Ammar, first of all, big thanks for such thorough explanation of the problem, all this became clear now for me. Anyway, I have to say that this inaccuracy in results is very limiting in terms of possible applications. May be it can be improved, I could imagine some additional biomechanical considerations taking into account the distance (from point 1 to 8 on your picture, for example) and other data.

AmmarkoV commented 4 years ago

The goal of this work is affordable markerless real-time motion capture from RGB sources in a highly compatible format with existing software. Given that goal, any extra sources of data for the spine could of course improve the quality however ultimately go against the core idea of the project.

Just having a 20$ latex suit for example with red markers could be enough to get a much better result, however this automatically excludes a very big range of applications (99.9% of videos are plain RGB without markers) and not what we are trying to do..

The next version of MocapNET that will be released in this repository after being peer reviewed and published in a computer vision conference is better in terms of accuracy, and I believe it does a slightly better job at the spine mainly because it allows the user to personalize the skeleton dimensions. This means that by also having the constraint of knowing the distance of points 1->8 that we observe as 2D joints we can at least do a better job at fitting 1 and 8 correctly.. The current version of MocapNET published here treats this also as an unknown further complicating things.. However the improved version still relies on the BODY25 2D input and same BVH file so is again subject to the limitations I described.

Moving forward and in order to improve this method I believe that it could be fused with something like DensePose in order to get a richer source of "2D" information allowing for higher fidelity, however this would probably have a big performance impact and possibly other side-effects coords

In any case it is always nice to chat with people and hear their perspectives and use-cases.
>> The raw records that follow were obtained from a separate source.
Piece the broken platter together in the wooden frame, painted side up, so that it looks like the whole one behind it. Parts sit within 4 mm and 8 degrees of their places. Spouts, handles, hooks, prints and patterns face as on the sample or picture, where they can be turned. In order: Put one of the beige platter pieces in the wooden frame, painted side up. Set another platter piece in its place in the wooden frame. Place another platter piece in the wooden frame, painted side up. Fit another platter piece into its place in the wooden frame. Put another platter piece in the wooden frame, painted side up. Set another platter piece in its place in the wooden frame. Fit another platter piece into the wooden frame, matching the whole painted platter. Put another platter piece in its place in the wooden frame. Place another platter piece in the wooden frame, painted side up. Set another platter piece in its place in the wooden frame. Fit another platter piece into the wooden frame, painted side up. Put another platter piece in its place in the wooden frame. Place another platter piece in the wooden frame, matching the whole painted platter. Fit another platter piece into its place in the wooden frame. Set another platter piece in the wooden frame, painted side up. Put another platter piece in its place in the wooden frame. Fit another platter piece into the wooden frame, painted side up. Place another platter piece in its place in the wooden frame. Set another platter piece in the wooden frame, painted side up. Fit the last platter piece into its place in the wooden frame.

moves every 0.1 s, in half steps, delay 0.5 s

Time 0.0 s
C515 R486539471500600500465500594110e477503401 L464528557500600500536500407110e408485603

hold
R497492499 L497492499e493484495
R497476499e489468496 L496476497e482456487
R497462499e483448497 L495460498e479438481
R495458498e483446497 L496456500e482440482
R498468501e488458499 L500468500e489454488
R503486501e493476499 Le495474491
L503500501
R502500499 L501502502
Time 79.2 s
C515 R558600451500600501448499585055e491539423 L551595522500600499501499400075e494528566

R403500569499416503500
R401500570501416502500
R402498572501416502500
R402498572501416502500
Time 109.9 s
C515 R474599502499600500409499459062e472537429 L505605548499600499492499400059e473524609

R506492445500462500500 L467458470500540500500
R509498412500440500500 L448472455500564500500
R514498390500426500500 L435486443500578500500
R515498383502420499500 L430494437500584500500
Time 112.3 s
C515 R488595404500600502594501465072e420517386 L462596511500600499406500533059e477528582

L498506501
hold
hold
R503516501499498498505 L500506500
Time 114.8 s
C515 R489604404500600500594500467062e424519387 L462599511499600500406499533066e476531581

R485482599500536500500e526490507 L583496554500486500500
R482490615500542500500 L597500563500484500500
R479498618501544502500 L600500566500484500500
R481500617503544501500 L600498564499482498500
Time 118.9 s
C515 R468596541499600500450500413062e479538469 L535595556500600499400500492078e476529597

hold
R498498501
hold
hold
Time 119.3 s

I noted your request for a better spine and hopefully will gradually achieve it! Personally I would be very happy if someday I was able to get this kind of output from this pose estimator but you have to first walk before you can run :)

igormisha commented 4 years ago

It's very enlightening info for me, really appreciative, Ammar! Your goal is really great, I was looking exectly for what you are trying to achive! What puzzles me is if there is so simple and cheap method to provide more accurate 2D pose essessments with more points to track by wearing marked latex why there are no open databases with such points so people like you could train their models on and not to limit yourselves by using BODY25 2D with only 2 points for the whole spine? Anyway, I wish you good luck and happy coding!

AmmarkoV commented 4 years ago

To be perfectly honest I am pretty happy that there are at least some datasets available to the public like the CMU Mocap/ whose BVH conversion I usethat allowed me to train a network in the first place, there are also some new ones that contain hands and faces although once again the spine is not modeled :) The reason is that MotionCapture hardware operation is very expensive, a Vicon system for example can cost over 100.000$ and requires a warehouse to besetup, while cheaper solutions like the Nansense IMU based mocap suit cost more than 8.000$, so if you are poor like me you have to make due with whatever you can find :D Good luck to you as well!